Kick-starting a dormant media IPO market, Las Vegas-based Citadel Broadcasting announced plans Thursday to raise up to $300 million in an offering to expand its radio holdings.
The U.S.’ sixth largest U.S. radio station group will offer 17 million shares, initially priced at $18 each. No date has been set for the listing, but Citadel is clearly trying to exploit the high trading multiples of TV and radio station groups as the FCC mulls relaxing ownership rules. Investors are optimistic about Citadel’s chances, despite the recent slowdown in radio advertising spending.
Citadel owns and operates 143 FM and 63 AM radio stations in 42 markets in 24 states. Company generated broadcast revenues of around $349 million last year.
In its SEC prospectus filing, the company said it wants to build radio station clusters in existing and new markets. It may have its eye on rival radio group Cumulus, with which it already has some overlapping assets, as a possible acquisition target.

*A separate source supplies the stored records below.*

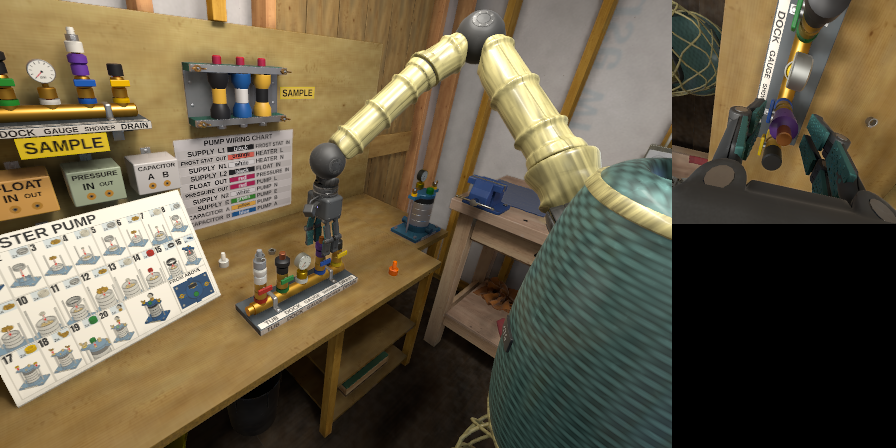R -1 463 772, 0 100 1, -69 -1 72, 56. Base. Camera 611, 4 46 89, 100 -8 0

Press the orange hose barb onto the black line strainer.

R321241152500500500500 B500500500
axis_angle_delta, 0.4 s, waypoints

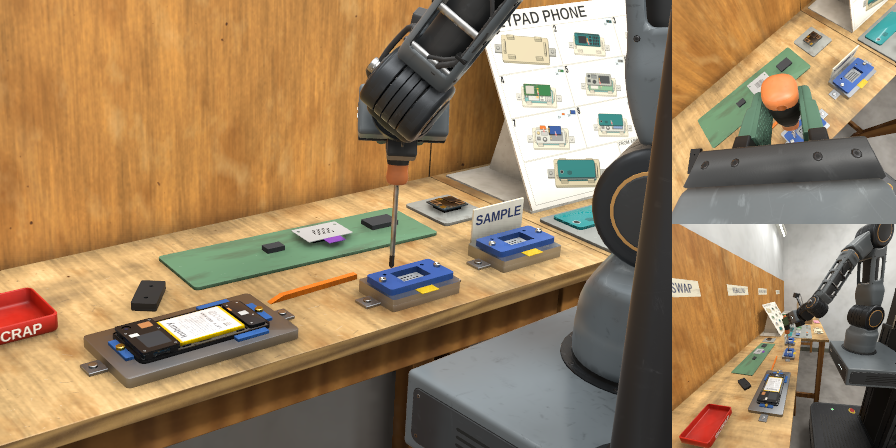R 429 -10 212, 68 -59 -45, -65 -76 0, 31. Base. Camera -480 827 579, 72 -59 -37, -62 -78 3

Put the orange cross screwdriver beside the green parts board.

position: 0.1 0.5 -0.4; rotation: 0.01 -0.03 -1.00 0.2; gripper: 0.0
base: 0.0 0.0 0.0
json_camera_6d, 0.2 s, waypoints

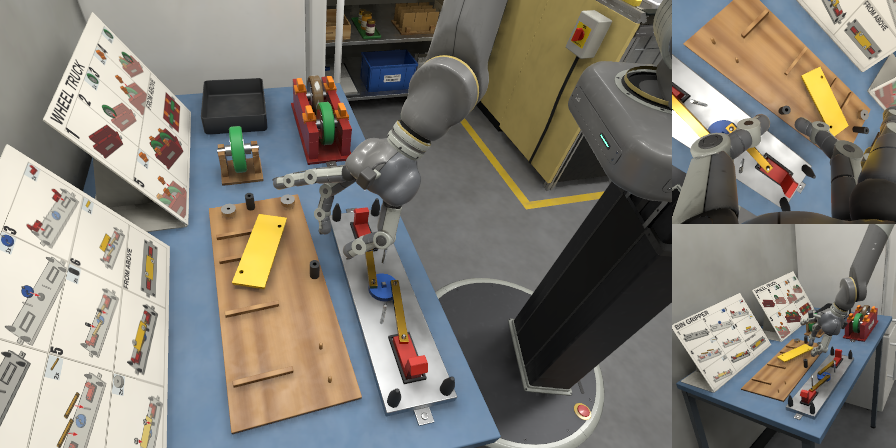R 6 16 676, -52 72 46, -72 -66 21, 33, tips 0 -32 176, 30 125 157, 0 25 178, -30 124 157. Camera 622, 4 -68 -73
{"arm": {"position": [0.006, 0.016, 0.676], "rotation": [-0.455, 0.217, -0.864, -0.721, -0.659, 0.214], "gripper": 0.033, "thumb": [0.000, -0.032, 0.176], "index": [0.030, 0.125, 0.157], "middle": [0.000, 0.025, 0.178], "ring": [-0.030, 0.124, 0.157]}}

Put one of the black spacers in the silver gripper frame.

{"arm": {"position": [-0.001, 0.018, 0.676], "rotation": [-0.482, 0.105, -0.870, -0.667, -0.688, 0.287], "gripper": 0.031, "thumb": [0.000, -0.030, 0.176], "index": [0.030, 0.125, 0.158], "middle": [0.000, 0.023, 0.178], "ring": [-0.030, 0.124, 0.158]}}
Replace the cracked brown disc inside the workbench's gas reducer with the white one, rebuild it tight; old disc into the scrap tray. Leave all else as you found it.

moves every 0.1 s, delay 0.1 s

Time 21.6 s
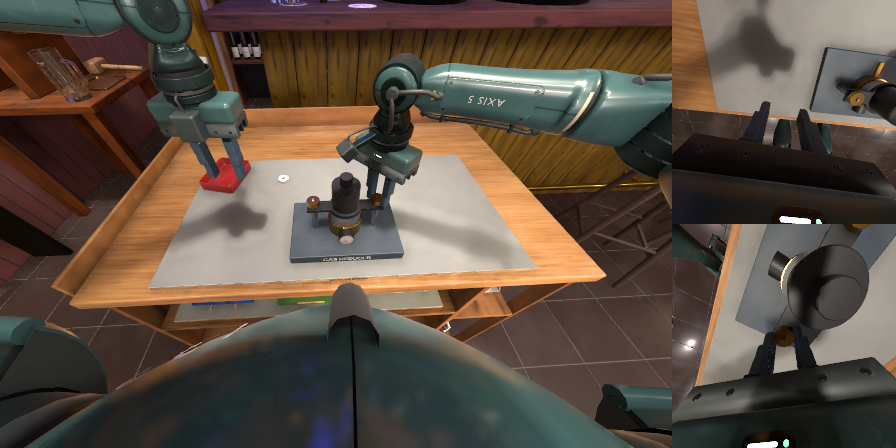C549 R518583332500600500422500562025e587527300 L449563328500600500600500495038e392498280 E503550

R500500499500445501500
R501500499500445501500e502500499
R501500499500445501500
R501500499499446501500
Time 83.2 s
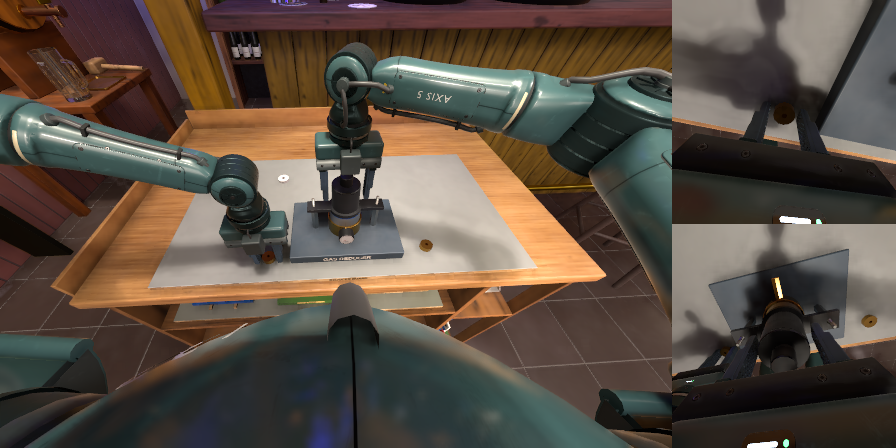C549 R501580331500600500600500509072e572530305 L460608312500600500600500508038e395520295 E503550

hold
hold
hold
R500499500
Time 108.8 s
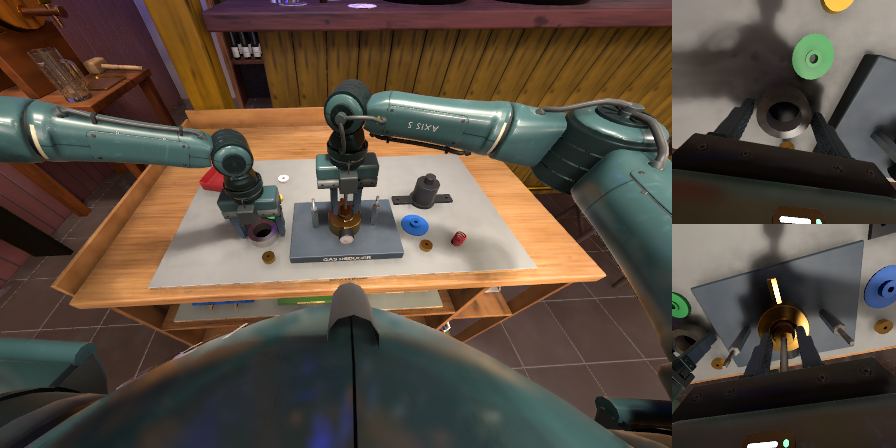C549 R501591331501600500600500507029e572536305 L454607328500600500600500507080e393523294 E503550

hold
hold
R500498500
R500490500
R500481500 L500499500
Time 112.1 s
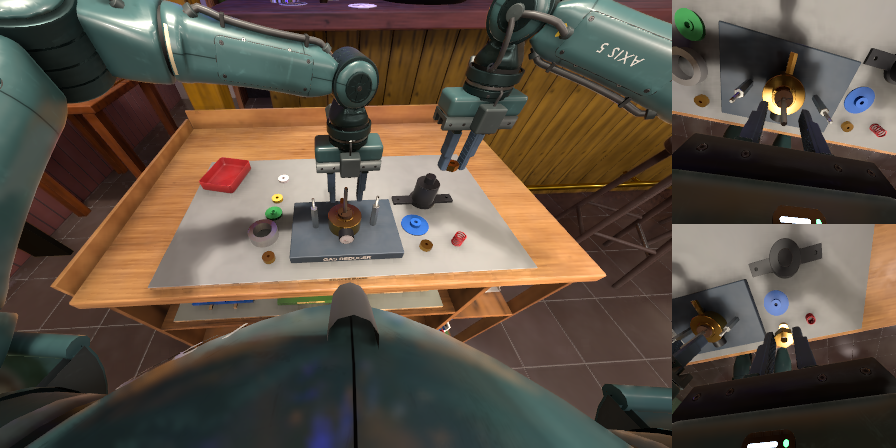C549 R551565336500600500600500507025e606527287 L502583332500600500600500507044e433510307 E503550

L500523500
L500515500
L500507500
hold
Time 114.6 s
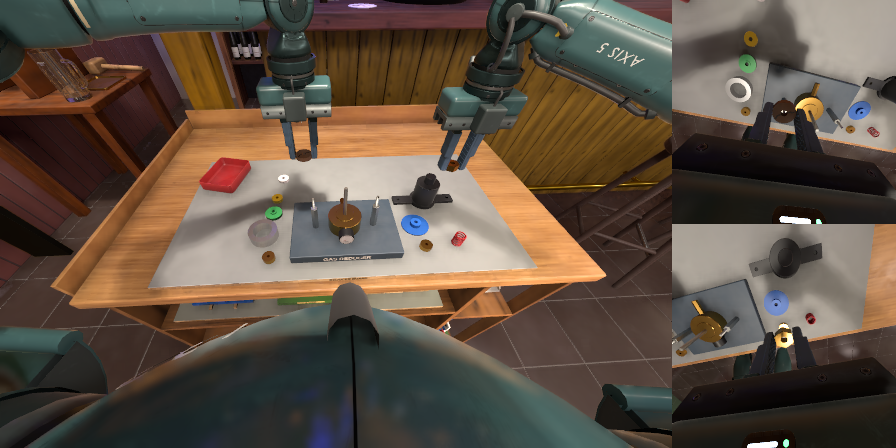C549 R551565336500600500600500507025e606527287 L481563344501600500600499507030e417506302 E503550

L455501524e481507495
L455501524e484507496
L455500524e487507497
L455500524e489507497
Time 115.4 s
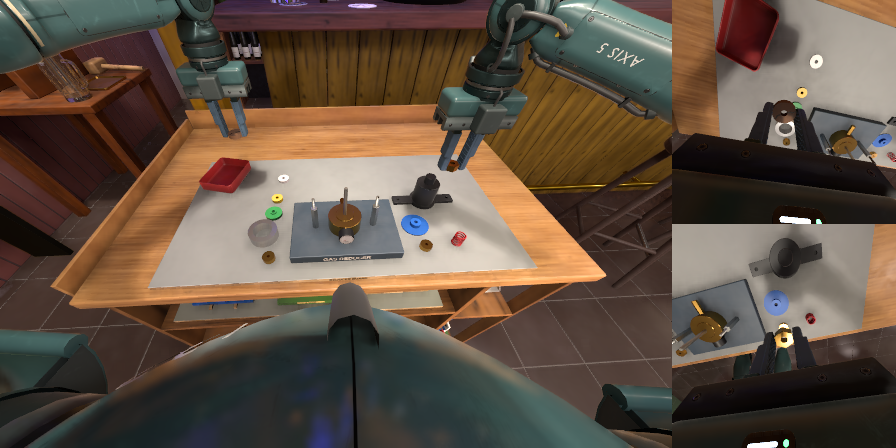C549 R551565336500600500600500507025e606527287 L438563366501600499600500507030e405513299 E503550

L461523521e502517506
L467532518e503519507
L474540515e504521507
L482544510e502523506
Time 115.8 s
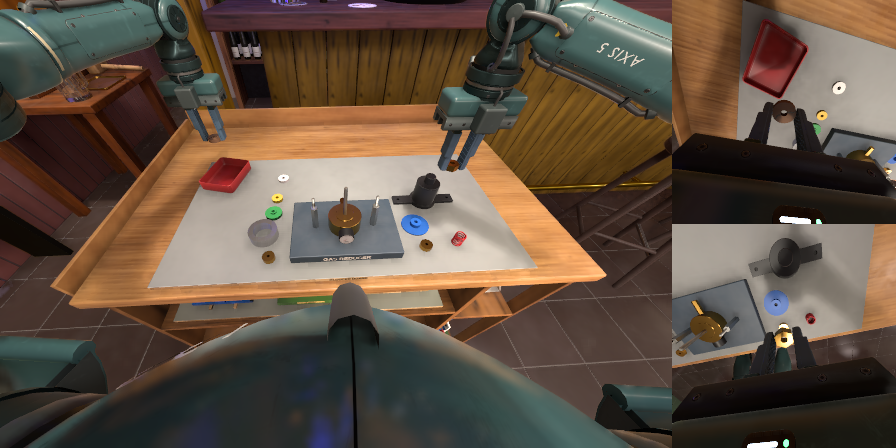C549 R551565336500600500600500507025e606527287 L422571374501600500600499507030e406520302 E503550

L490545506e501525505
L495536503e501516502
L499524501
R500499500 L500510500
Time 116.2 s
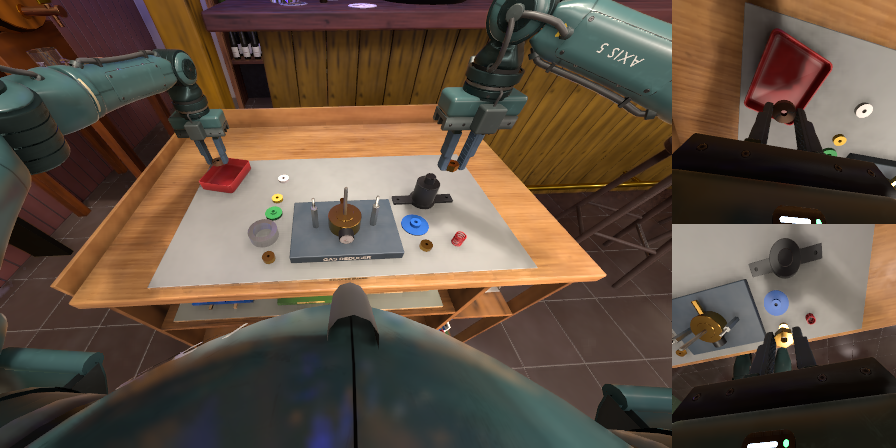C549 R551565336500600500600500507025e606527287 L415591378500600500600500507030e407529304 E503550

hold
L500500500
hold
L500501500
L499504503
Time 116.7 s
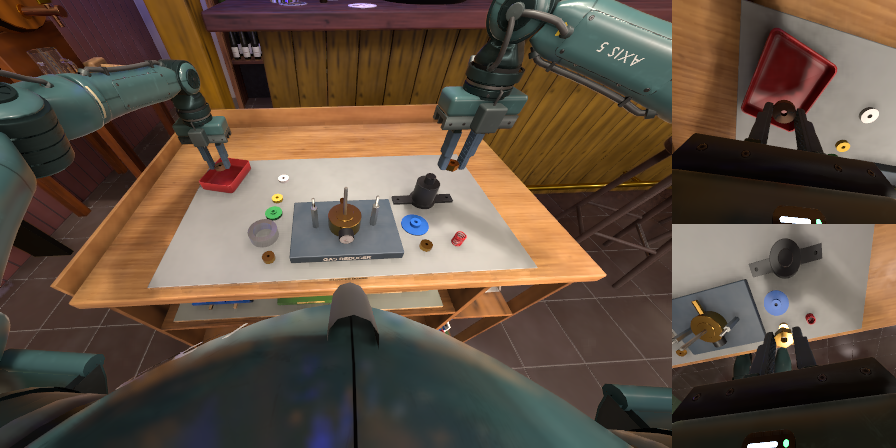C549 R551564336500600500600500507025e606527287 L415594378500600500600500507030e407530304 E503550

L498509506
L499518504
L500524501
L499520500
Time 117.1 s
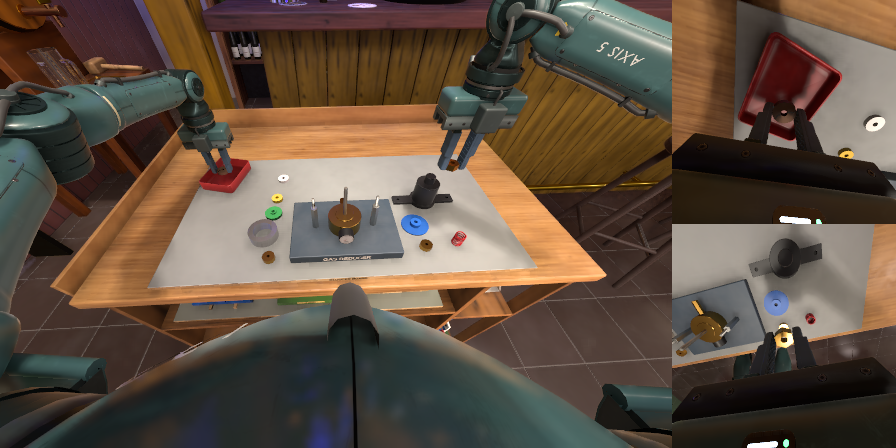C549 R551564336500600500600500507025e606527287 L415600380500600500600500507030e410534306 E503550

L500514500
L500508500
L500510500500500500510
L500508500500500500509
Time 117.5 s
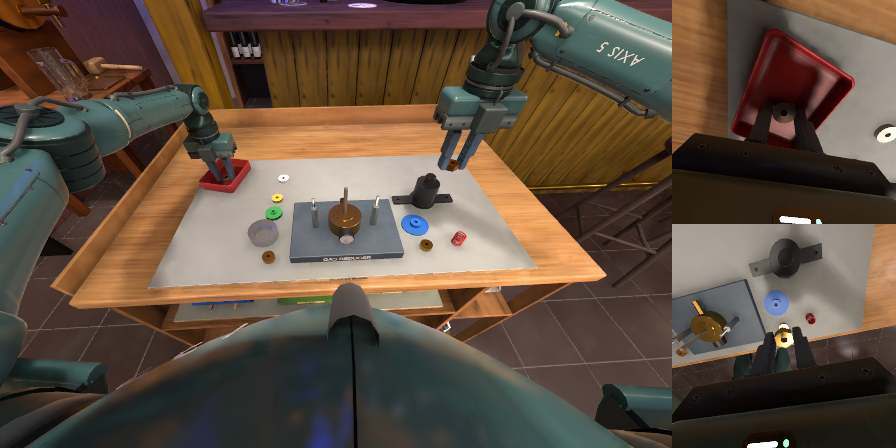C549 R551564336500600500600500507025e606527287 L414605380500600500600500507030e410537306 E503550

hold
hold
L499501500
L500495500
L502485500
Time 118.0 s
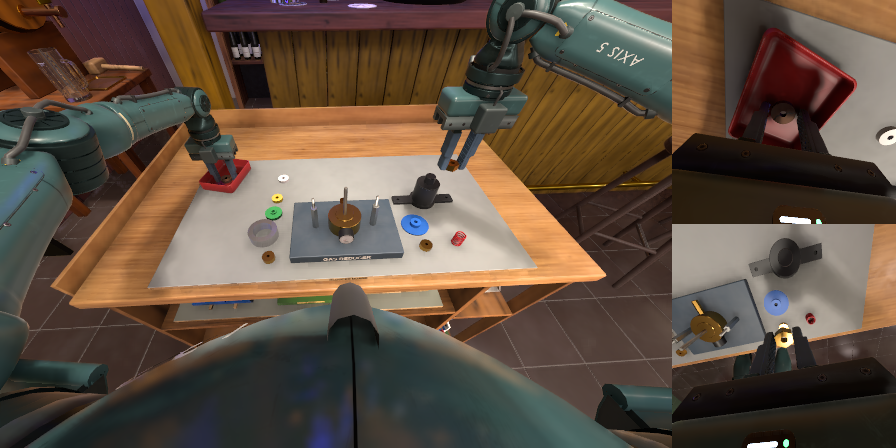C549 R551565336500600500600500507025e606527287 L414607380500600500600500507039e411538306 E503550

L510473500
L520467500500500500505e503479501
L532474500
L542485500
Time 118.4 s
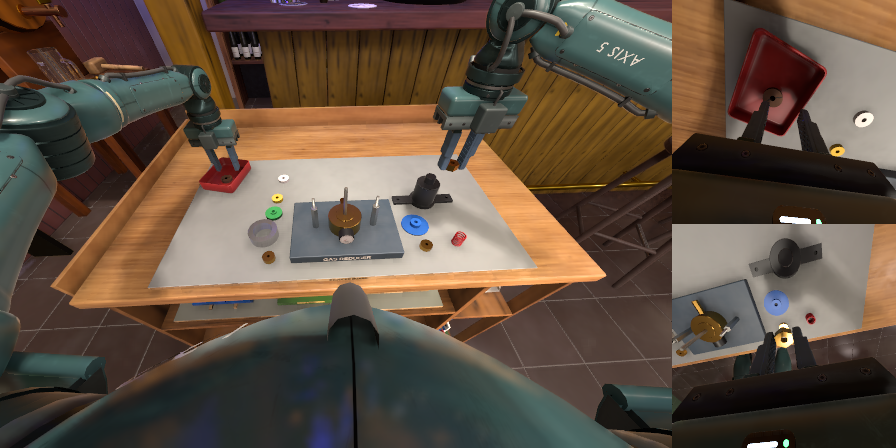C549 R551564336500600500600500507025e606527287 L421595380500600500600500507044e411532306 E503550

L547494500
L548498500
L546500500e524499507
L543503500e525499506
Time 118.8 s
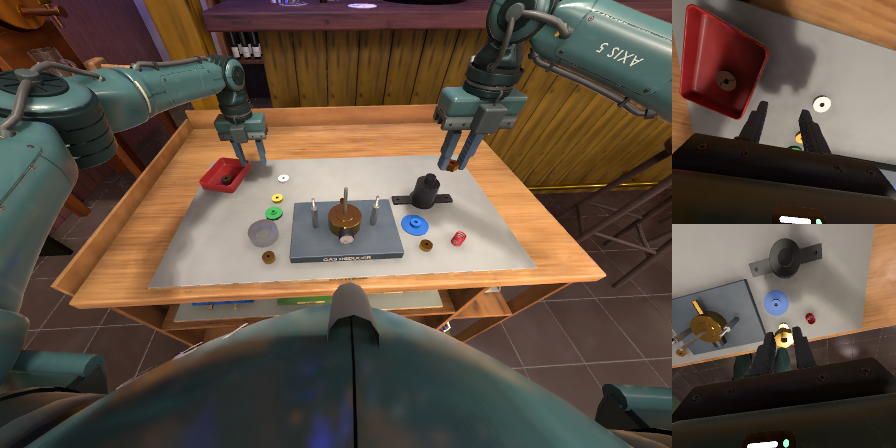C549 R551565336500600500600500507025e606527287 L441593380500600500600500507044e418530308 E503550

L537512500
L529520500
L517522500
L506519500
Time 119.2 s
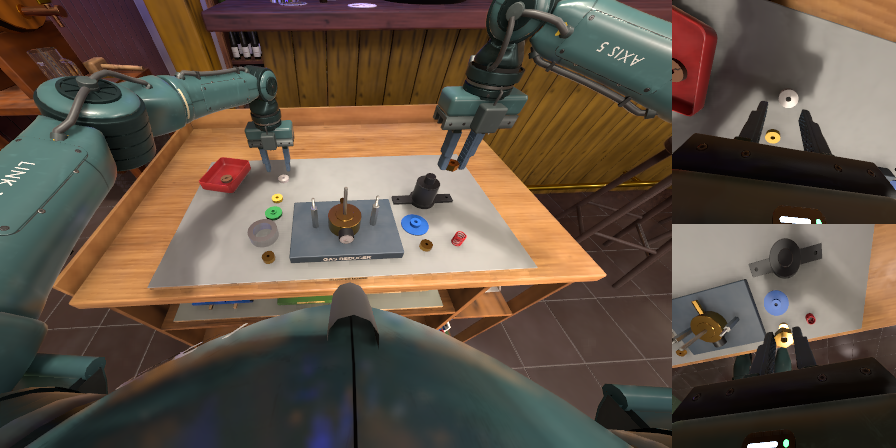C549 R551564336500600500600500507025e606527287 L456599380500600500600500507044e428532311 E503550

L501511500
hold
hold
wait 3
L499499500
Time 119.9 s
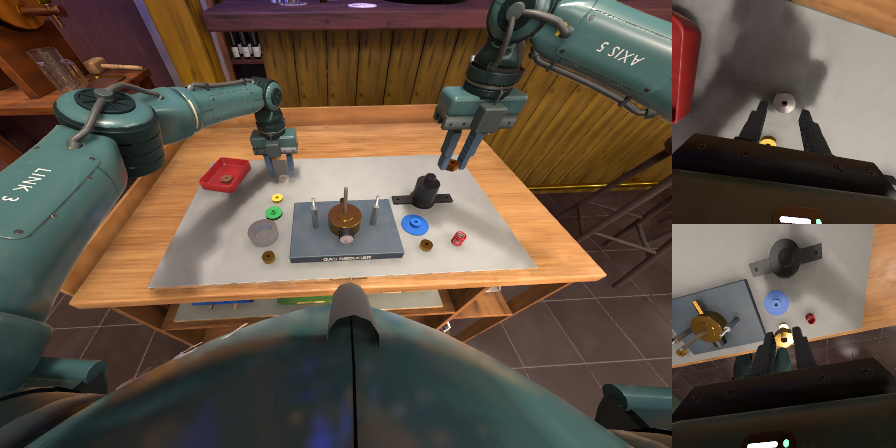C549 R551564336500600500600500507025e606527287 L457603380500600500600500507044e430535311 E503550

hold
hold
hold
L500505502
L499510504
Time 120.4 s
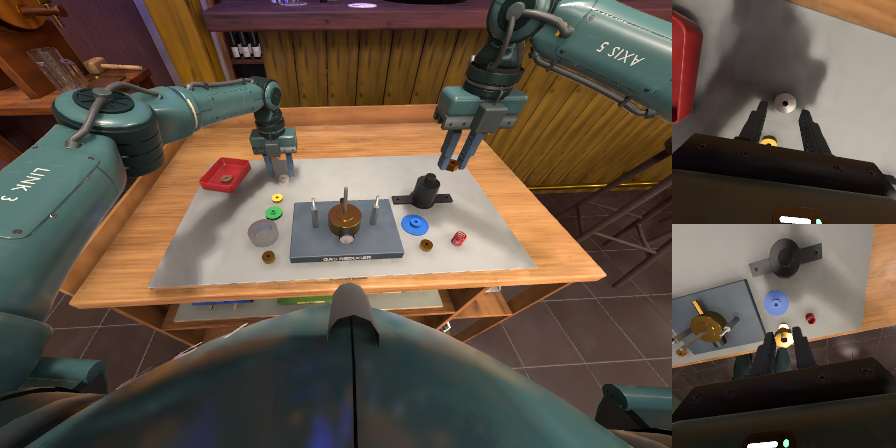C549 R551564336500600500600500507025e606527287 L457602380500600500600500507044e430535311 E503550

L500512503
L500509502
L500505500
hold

Ten-year-old Citadel, which was acquired by LBO firm Forstmann Little & Co. in 2001 for $2 billion, is headed by respected broadcast veteran Farid Suleman, formerly CEO of Viacom-owned Infinity Broadcasting and a long time ally of Viacom chief operating officer Mel Karmazin.
In the last year, Citadel has invested in new programming and sales operations while reducing costs in anticipation of strategic acquisitions.